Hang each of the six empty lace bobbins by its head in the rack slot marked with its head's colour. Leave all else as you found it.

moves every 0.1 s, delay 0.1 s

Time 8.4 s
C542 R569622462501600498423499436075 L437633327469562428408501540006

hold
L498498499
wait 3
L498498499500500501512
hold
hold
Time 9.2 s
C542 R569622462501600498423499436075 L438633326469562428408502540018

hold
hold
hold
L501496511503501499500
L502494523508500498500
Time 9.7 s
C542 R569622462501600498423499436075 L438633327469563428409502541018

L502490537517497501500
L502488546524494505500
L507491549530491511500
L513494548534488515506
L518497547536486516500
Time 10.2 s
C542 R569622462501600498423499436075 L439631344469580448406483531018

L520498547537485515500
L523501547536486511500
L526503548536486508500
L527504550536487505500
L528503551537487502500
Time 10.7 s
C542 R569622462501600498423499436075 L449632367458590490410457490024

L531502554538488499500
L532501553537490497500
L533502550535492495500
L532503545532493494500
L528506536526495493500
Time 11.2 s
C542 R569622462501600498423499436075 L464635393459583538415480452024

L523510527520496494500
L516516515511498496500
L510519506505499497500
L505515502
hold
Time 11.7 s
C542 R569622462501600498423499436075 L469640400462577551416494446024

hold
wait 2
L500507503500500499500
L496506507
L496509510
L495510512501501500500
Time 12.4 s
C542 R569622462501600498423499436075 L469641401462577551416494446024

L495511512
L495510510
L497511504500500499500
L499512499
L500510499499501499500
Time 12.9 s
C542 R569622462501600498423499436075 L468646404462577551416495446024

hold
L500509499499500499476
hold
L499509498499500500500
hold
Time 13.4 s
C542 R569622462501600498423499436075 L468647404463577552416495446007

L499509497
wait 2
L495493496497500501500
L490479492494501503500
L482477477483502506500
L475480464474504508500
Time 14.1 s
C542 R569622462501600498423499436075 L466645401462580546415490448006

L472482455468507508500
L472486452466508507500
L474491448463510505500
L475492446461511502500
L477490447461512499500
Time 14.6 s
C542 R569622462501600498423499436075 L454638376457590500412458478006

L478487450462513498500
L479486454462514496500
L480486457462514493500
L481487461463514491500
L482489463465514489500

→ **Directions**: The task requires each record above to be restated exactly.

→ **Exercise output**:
Hang each of the six empty lace bobbins by its head in the rack slot marked with its head's colour. Leave all else as you found it.

moves every 0.1 s, delay 0.1 s

Time 8.4 s
C542 R569622462501600498423499436075 L437633327469562428408501540006

hold
L498498499
wait 3
L498498499500500501512
hold
hold
Time 9.2 s
C542 R569622462501600498423499436075 L438633326469562428408502540018

hold
hold
hold
L501496511503501499500
L502494523508500498500
Time 9.7 s
C542 R569622462501600498423499436075 L438633327469563428409502541018

L502490537517497501500
L502488546524494505500
L507491549530491511500
L513494548534488515506
L518497547536486516500
Time 10.2 s
C542 R569622462501600498423499436075 L439631344469580448406483531018

L520498547537485515500
L523501547536486511500
L526503548536486508500
L527504550536487505500
L528503551537487502500
Time 10.7 s
C542 R569622462501600498423499436075 L449632367458590490410457490024

L531502554538488499500
L532501553537490497500
L533502550535492495500
L532503545532493494500
L528506536526495493500
Time 11.2 s
C542 R569622462501600498423499436075 L464635393459583538415480452024

L523510527520496494500
L516516515511498496500
L510519506505499497500
L505515502
hold
Time 11.7 s
C542 R569622462501600498423499436075 L469640400462577551416494446024

hold
wait 2
L500507503500500499500
L496506507
L496509510
L495510512501501500500
Time 12.4 s
C542 R569622462501600498423499436075 L469641401462577551416494446024

L495511512
L495510510
L497511504500500499500
L499512499
L500510499499501499500
Time 12.9 s
C542 R569622462501600498423499436075 L468646404462577551416495446024

hold
L500509499499500499476
hold
L499509498499500500500
hold
Time 13.4 s
C542 R569622462501600498423499436075 L468647404463577552416495446007

L499509497
wait 2
L495493496497500501500
L490479492494501503500
L482477477483502506500
L475480464474504508500
Time 14.1 s
C542 R569622462501600498423499436075 L466645401462580546415490448006

L472482455468507508500
L472486452466508507500
L474491448463510505500
L475492446461511502500
L477490447461512499500
Time 14.6 s
C542 R569622462501600498423499436075 L454638376457590500412458478006

L478487450462513498500
L479486454462514496500
L480486457462514493500
L481487461463514491500
L482489463465514489500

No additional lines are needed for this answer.